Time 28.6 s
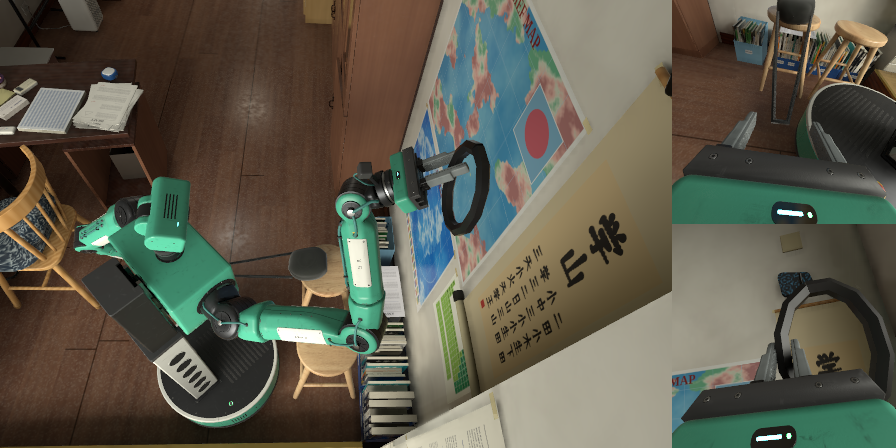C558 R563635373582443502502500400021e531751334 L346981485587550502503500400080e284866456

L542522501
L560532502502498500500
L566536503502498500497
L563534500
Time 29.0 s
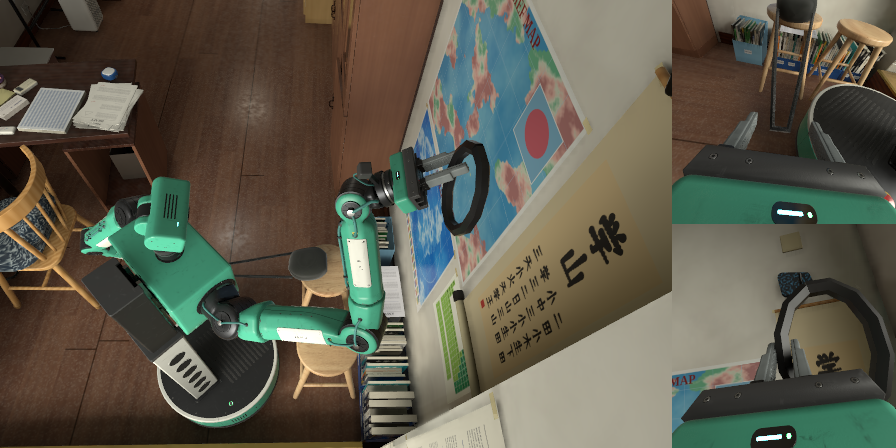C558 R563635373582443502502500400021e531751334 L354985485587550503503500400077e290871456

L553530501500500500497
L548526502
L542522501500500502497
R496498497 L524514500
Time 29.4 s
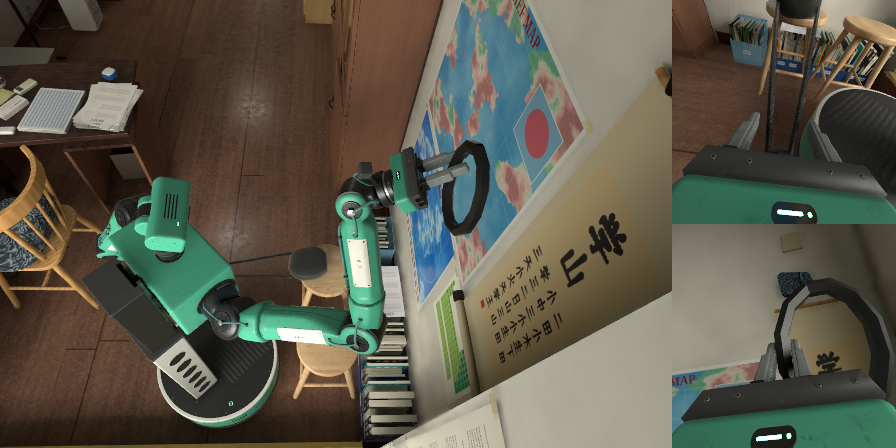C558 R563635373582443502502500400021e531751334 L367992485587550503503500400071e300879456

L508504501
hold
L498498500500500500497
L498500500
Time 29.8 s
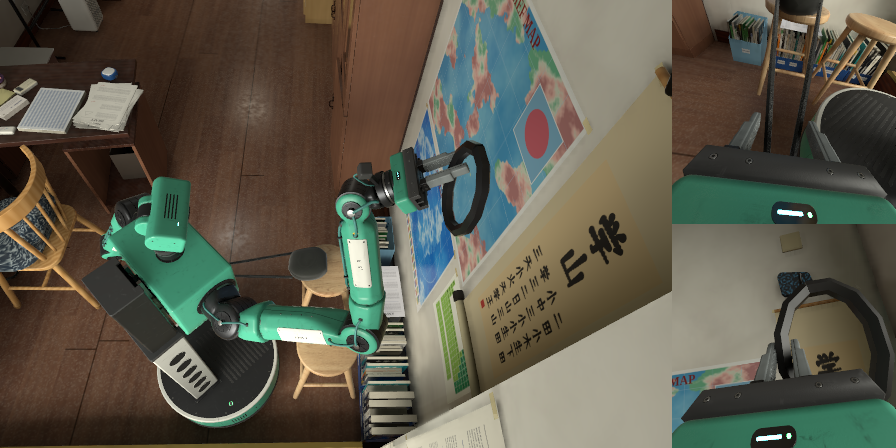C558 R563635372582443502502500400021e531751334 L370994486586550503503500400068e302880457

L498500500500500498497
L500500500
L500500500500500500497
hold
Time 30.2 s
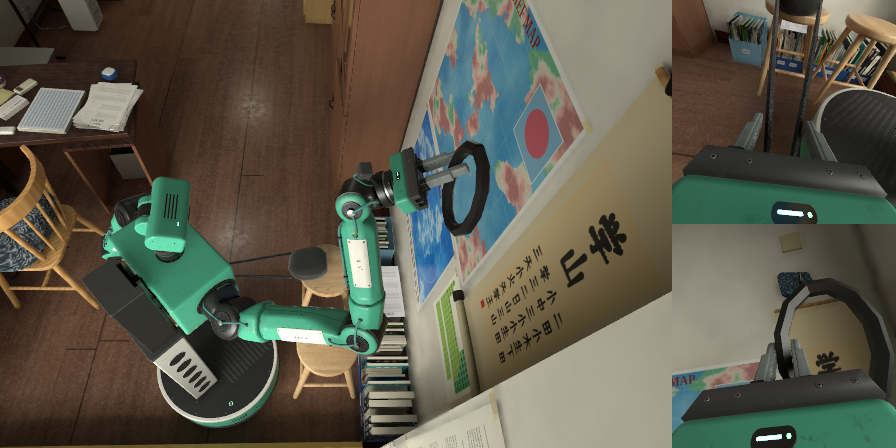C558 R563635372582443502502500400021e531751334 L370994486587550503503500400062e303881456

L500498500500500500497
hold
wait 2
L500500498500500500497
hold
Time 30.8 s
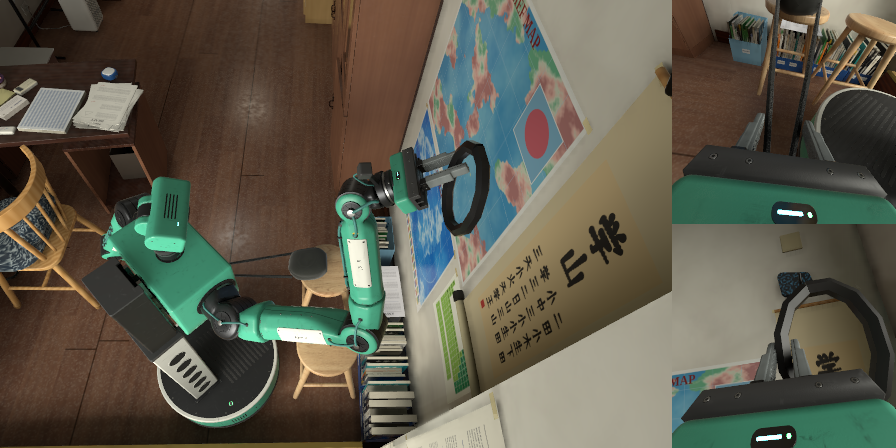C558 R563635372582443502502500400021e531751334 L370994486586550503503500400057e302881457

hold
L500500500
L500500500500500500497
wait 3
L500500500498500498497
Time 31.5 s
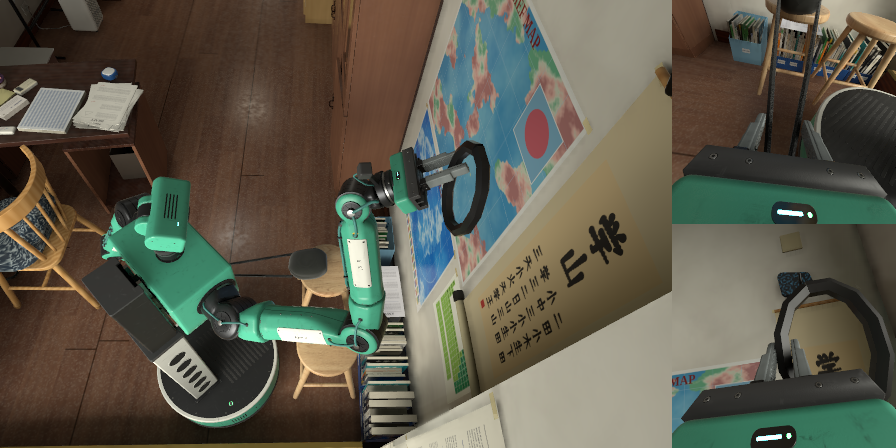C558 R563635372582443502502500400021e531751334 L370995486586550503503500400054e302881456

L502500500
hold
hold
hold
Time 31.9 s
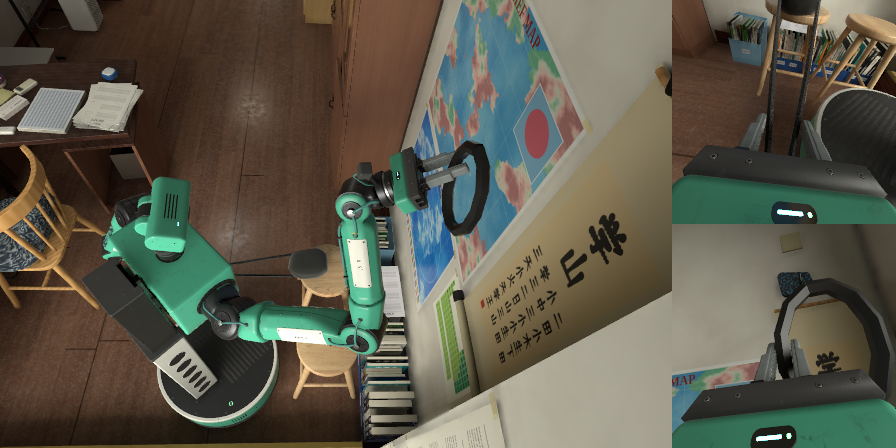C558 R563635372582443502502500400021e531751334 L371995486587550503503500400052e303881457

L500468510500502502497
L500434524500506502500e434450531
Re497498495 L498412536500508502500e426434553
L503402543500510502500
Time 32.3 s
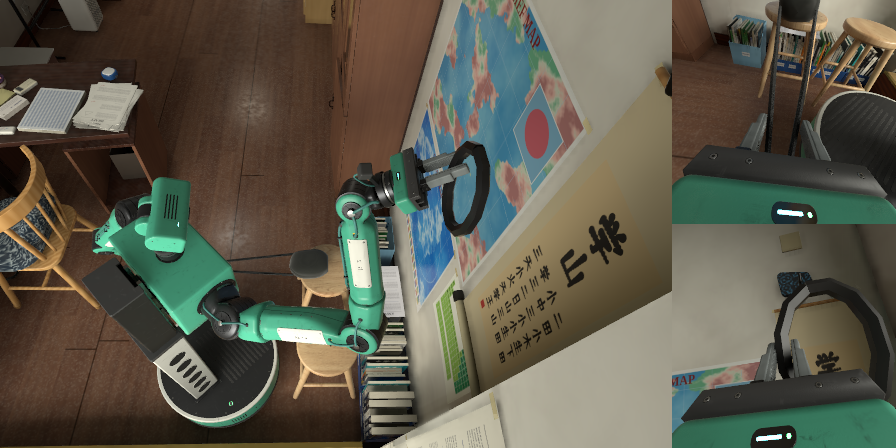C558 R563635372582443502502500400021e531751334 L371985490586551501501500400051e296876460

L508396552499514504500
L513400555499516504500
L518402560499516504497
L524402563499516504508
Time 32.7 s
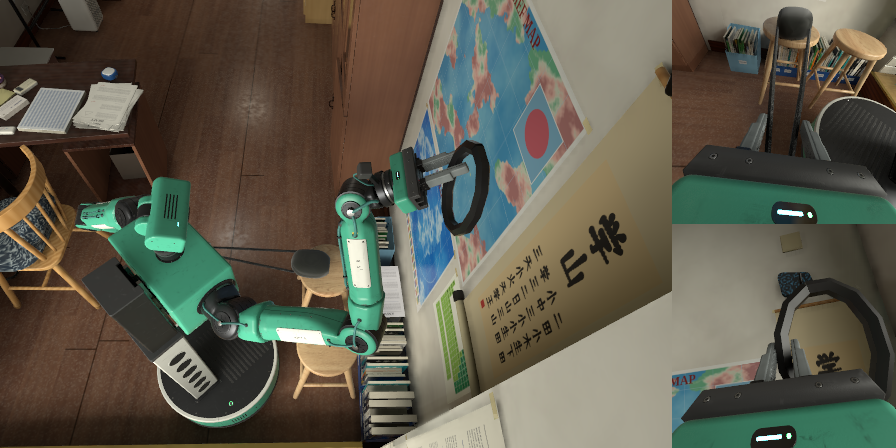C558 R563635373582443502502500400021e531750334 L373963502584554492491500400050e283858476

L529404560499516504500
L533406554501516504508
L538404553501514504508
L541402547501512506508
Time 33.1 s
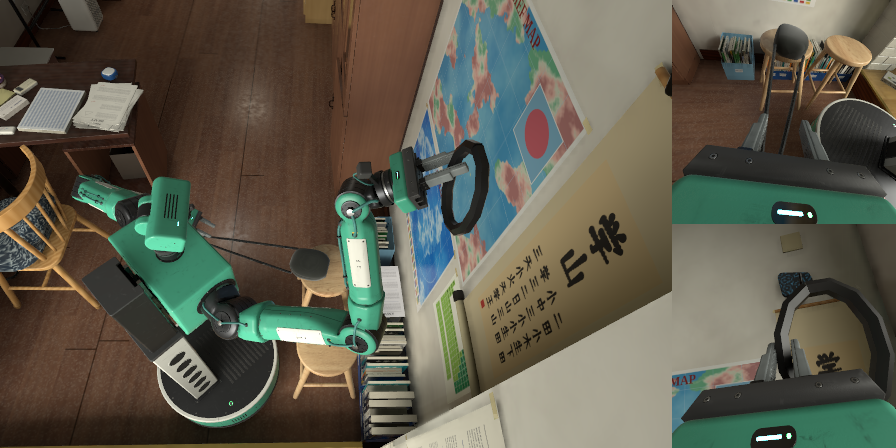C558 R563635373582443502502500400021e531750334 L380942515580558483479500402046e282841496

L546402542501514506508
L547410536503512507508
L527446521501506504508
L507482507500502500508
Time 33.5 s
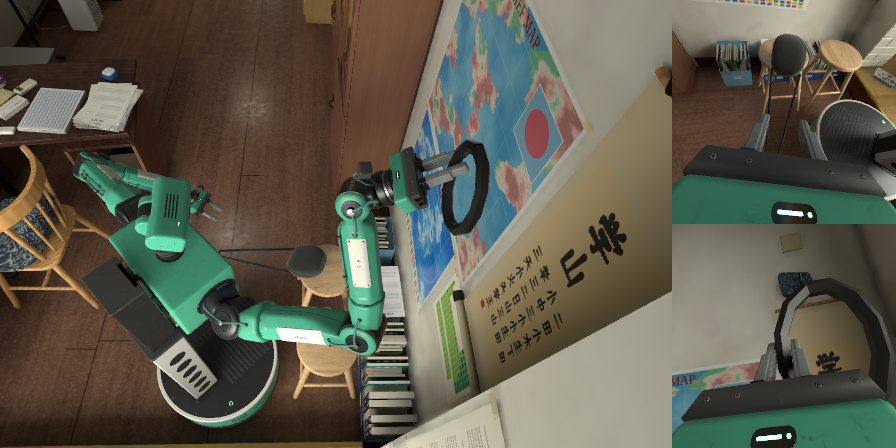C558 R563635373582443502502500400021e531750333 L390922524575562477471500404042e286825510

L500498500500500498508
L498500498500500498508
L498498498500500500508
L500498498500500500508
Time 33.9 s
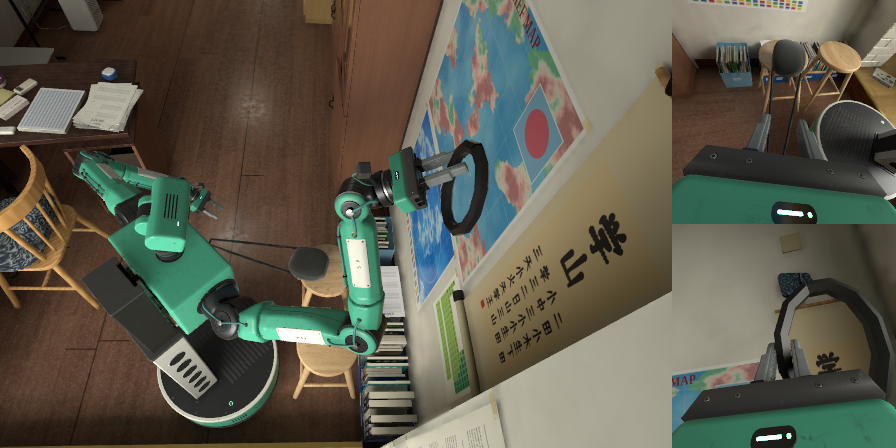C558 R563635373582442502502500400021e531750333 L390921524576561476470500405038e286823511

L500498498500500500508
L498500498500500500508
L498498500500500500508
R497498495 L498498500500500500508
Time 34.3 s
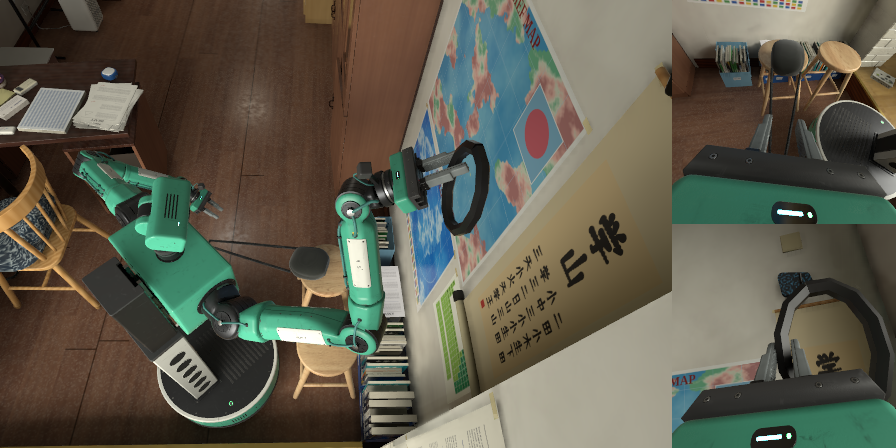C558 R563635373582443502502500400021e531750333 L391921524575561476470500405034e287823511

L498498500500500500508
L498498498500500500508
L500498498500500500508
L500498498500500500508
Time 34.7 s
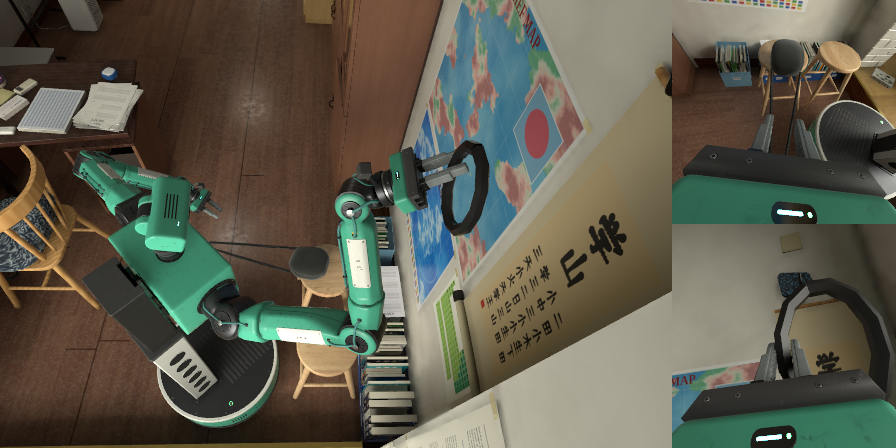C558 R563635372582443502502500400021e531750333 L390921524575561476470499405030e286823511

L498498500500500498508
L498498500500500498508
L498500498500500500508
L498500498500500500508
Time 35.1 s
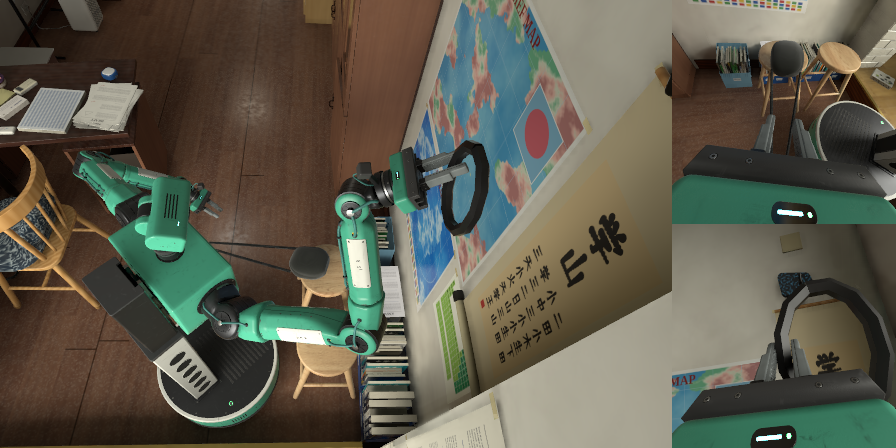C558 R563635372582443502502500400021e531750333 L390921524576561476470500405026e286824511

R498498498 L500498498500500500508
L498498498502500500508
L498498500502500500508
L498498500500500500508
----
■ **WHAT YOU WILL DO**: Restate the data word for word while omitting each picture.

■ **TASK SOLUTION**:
Time 28.6 s
C558 R563635373582443502502500400021e531751334 L346981485587550502503500400080e284866456

L542522501
L560532502502498500500
L566536503502498500497
L563534500
Time 29.0 s
C558 R563635373582443502502500400021e531751334 L354985485587550503503500400077e290871456

L553530501500500500497
L548526502
L542522501500500502497
R496498497 L524514500
Time 29.4 s
C558 R563635373582443502502500400021e531751334 L367992485587550503503500400071e300879456

L508504501
hold
L498498500500500500497
L498500500
Time 29.8 s
C558 R563635372582443502502500400021e531751334 L370994486586550503503500400068e302880457

L498500500500500498497
L500500500
L500500500500500500497
hold
Time 30.2 s
C558 R563635372582443502502500400021e531751334 L370994486587550503503500400062e303881456

L500498500500500500497
hold
wait 2
L500500498500500500497
hold
Time 30.8 s
C558 R563635372582443502502500400021e531751334 L370994486586550503503500400057e302881457

hold
L500500500
L500500500500500500497
wait 3
L500500500498500498497
Time 31.5 s
C558 R563635372582443502502500400021e531751334 L370995486586550503503500400054e302881456

L502500500
hold
hold
hold
Time 31.9 s
C558 R563635372582443502502500400021e531751334 L371995486587550503503500400052e303881457

L500468510500502502497
L500434524500506502500e434450531
Re497498495 L498412536500508502500e426434553
L503402543500510502500
Time 32.3 s
C558 R563635372582443502502500400021e531751334 L371985490586551501501500400051e296876460

L508396552499514504500
L513400555499516504500
L518402560499516504497
L524402563499516504508
Time 32.7 s
C558 R563635373582443502502500400021e531750334 L373963502584554492491500400050e283858476

L529404560499516504500
L533406554501516504508
L538404553501514504508
L541402547501512506508
Time 33.1 s
C558 R563635373582443502502500400021e531750334 L380942515580558483479500402046e282841496

L546402542501514506508
L547410536503512507508
L527446521501506504508
L507482507500502500508
Time 33.5 s
C558 R563635373582443502502500400021e531750333 L390922524575562477471500404042e286825510

L500498500500500498508
L498500498500500498508
L498498498500500500508
L500498498500500500508
Time 33.9 s
C558 R563635373582442502502500400021e531750333 L390921524576561476470500405038e286823511

L500498498500500500508
L498500498500500500508
L498498500500500500508
R497498495 L498498500500500500508
Time 34.3 s
C558 R563635373582443502502500400021e531750333 L391921524575561476470500405034e287823511

L498498500500500500508
L498498498500500500508
L500498498500500500508
L500498498500500500508
Time 34.7 s
C558 R563635372582443502502500400021e531750333 L390921524575561476470499405030e286823511

L498498500500500498508
L498498500500500498508
L498500498500500500508
L498500498500500500508
Time 35.1 s
C558 R563635372582443502502500400021e531750333 L390921524576561476470500405026e286824511

R498498498 L500498498500500500508
L498498498502500500508
L498498500502500500508
L498498500500500500508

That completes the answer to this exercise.